The threads are not dynamically assigned; an instance of the program is assigned to the SIMD at start up, registers are allocated and that work will always stay on that SIMD unit and will always execute in banks of 64 threads (You can ask for less threads but that just means that cycles go to waste as the difference between what you asked and the multiple of 64 thread count which is closest, but bigger, is going to be ignore. So if you only dispatch 32 work units then 32 threads are going unused. If you dispatch 96 then you'll require two groups of 64 threads to be dispatched and again 32 will go unused).

All allocation of workloads and registers is static for the life time of the program.

this is different than i thought becouse this involves this input assembly to be defined on some width of data, i mean not some normal scalar assembly but some width-assembly

yet my oryginal question was how those input assembly routines are provided for execution and also how results are taken back, (there must be some way some function pointers interpreted by hardware as routines to execute or something like that)

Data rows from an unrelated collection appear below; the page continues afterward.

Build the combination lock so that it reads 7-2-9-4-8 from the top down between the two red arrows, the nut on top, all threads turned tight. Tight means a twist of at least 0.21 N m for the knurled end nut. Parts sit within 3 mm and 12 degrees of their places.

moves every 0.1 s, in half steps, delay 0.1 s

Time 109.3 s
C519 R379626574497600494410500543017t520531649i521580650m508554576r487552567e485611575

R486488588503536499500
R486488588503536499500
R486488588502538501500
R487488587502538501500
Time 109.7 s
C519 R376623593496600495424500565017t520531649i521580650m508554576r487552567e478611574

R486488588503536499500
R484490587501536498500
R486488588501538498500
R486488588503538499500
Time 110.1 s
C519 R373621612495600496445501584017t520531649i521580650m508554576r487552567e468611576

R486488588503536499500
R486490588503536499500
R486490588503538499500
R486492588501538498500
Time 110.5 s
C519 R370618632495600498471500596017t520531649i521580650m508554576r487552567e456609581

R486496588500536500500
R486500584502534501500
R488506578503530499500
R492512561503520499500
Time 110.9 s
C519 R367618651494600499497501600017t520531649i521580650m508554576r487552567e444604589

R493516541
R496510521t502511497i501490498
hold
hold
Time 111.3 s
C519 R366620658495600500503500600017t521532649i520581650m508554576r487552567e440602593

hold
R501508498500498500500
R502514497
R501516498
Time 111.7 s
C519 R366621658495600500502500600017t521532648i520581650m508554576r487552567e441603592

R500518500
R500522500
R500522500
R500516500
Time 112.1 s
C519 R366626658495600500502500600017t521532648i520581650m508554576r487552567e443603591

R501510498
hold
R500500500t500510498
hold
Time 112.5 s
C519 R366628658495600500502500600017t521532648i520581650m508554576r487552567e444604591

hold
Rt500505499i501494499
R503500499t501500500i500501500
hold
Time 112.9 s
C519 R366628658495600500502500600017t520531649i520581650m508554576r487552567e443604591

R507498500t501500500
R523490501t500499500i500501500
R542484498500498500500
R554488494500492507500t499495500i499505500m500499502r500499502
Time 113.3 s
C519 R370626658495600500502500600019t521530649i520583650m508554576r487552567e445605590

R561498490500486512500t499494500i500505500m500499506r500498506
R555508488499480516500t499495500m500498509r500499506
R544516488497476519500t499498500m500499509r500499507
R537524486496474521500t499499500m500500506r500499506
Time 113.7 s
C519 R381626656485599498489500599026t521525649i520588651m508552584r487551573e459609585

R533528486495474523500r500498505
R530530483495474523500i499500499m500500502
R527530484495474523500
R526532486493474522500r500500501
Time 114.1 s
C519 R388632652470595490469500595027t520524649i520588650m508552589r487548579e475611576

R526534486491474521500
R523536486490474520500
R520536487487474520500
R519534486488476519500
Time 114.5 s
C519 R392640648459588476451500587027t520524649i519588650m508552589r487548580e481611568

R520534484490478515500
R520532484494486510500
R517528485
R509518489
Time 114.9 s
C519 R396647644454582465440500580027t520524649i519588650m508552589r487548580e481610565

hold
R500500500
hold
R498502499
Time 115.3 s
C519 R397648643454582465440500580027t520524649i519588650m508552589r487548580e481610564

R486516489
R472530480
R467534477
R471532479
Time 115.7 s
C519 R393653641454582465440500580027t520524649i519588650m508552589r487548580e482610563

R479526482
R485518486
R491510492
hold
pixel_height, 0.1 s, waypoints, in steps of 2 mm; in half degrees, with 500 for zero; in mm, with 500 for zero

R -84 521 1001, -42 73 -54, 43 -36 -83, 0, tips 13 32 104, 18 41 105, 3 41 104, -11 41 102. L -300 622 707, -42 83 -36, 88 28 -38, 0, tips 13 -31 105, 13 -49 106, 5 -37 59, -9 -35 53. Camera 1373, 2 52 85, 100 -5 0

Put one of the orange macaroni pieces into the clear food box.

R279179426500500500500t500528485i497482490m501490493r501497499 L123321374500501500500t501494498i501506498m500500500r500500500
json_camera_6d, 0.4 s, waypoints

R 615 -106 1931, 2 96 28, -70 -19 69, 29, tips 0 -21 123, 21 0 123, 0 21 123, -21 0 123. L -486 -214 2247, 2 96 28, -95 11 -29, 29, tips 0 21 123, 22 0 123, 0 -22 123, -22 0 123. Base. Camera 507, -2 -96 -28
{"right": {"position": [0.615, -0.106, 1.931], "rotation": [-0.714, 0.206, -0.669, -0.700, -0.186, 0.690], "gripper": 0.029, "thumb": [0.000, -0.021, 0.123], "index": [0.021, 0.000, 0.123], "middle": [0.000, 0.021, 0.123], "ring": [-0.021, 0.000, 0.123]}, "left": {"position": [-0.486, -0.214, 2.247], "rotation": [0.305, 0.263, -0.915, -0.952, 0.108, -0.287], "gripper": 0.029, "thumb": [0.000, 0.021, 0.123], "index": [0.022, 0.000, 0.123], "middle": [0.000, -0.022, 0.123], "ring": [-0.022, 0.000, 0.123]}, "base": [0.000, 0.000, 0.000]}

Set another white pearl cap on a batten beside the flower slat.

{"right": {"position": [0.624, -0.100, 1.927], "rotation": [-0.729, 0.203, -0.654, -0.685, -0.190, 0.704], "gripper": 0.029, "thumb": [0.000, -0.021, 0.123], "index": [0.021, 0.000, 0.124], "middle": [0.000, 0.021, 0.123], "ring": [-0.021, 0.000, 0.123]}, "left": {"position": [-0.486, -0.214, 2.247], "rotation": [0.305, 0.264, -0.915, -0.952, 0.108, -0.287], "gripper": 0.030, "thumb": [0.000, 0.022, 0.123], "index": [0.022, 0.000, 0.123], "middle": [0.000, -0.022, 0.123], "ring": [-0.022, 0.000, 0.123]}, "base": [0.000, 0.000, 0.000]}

There is no 'width assembly' (beyond the requirement to enable 64bit float mode, but that would be a mode switch in the instruction stream itself) as all SIMD units are scalar; vector operations in GLSL/HLSL/OpenCL are decomposed to scalar operations and these are what the SIMD units see. The number of workgroups required is handled outside the CU at the GPU command processor stage where either the graphics command processor or async compute engine consumes instruction packets to setup the CU to perform work.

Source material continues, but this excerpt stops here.